JCDR - Register at Journal of Clinical and Diagnostic Research
Journal of Clinical and Diagnostic Research, ISSN - 0973 - 709X
Letter to Editor DOI : 10.7860/JCDR/2012/4633.2705
Year : 2013 | Month : Jan | Volume : 7 | Issue : 1 Full Version Page : 187 - 187

Acute Myeloid Leukaemia (AML) Presenting as a Bilateral Pleural Effusion

Ranjan Agrawal1

1 Associate Professor, Department of Pathology,


NAME, ADDRESS, E-MAIL ID OF THE CORRESPONDING AUTHOR: Dr. Ranjan Agrawal, Associate Professor, Department of Pathology, Rohilkhand Medical College Hospital, Pilibhit Byepass Road, Bareilly, India. Mobile: 9412291009; Email: drranjan68@gmail.com
Abstract

Keywords

Haematologic malignancies, especially leukaemias, rarely present with or develop pleural effusions during the clinical course of the disease. We are reporting a patient with acute myeloid leukaemia, who presented with a bilateral pleural effusion. There was no symptom which was related to leukaemia at the time of presentation [1,2].

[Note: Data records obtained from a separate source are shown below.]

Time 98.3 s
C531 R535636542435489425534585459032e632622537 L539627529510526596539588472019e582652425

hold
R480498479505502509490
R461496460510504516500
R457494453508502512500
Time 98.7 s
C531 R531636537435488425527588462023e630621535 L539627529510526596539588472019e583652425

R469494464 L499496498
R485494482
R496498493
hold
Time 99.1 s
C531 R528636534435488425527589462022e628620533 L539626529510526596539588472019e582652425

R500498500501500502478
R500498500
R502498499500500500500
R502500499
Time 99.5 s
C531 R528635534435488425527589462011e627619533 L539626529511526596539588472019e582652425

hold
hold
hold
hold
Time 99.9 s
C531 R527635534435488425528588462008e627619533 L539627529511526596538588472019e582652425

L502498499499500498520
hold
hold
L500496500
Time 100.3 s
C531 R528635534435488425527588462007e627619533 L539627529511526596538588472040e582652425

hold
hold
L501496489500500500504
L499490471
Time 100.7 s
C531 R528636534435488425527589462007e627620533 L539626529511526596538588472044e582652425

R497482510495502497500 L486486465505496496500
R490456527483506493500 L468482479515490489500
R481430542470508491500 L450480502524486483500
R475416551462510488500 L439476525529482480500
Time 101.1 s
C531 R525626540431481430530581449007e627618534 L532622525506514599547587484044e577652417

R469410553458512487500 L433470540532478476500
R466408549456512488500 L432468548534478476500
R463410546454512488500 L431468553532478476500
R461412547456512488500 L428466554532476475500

A 45 year old, non-smoker male was admitted with a history of dyspnoea of 2 months duration, which was insidious in onset and gradually progressive in nature. Lately, he had started having orthopnoea. There was a history of fever but he had no chest pain, cough or wheezing. He had loss of appetite with mild weight loss. The patient stated that his family physician had put him on antitubercular therapy for bilateral pleural effusion since past 1 month and that his symptoms had not been relieved. On examination, the patient was found to have tachypnoea and tachycardia. There was no sternal tenderness, gum hypertrophy, purpuric spots or organomegaly. His chest examination showed a bilateral pleural effusion, which was further confirmed by X-ray.

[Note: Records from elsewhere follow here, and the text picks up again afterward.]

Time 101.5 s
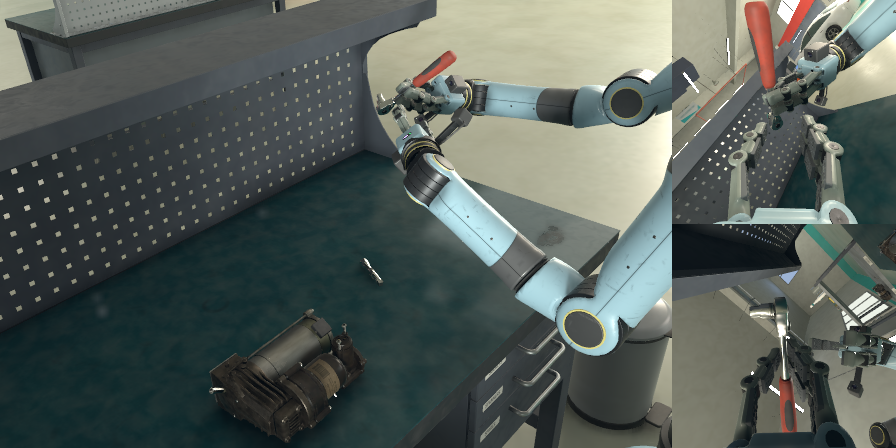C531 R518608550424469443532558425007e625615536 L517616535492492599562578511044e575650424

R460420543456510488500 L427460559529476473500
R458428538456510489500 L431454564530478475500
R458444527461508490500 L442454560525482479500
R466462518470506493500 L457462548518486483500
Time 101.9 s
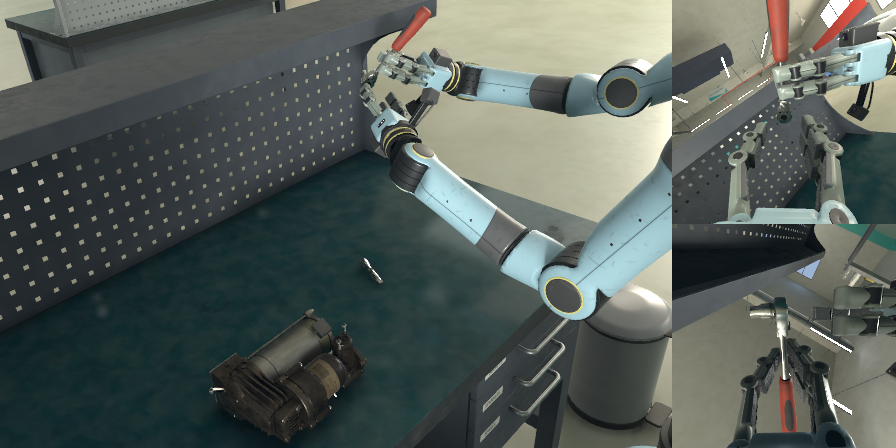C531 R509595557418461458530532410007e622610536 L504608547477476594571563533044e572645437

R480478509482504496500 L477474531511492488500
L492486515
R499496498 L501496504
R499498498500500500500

On investigation, his Hb was found to be 8.6 g%, TLC 86000/ mm3, and platelet count 37000/mm3. The peripheral smear showed 92% myeloblasts that were myeloperoxidase positive and PAS negative. His biochemical investigations were within normal limits. Pleural tapping showed a haemorrhagic fluid with a protein content of 4.2 gm%, and his cytology showed predominantly small mature lymphocytes, few mesothelial cells and RBCs. The myeloblasts were lying discretely and in small clusters in the pleural fluid [Table/Fig-1]. The patient was subjected to bone marrow aspiration from the posterior superior iliac spine. It showed a markedly increased cellularity with an M:E ratio of 11:1. The myelopoiesis was markedly increased with myeloblasts, few of which showed the presence of “Auer Rods”. A diagnosis of acute myeloid leukaemia (M2- FAB classification) was made. The cause of the pleural effusion was thus established. An induction chemotherapy was started, but the patient expired a week later.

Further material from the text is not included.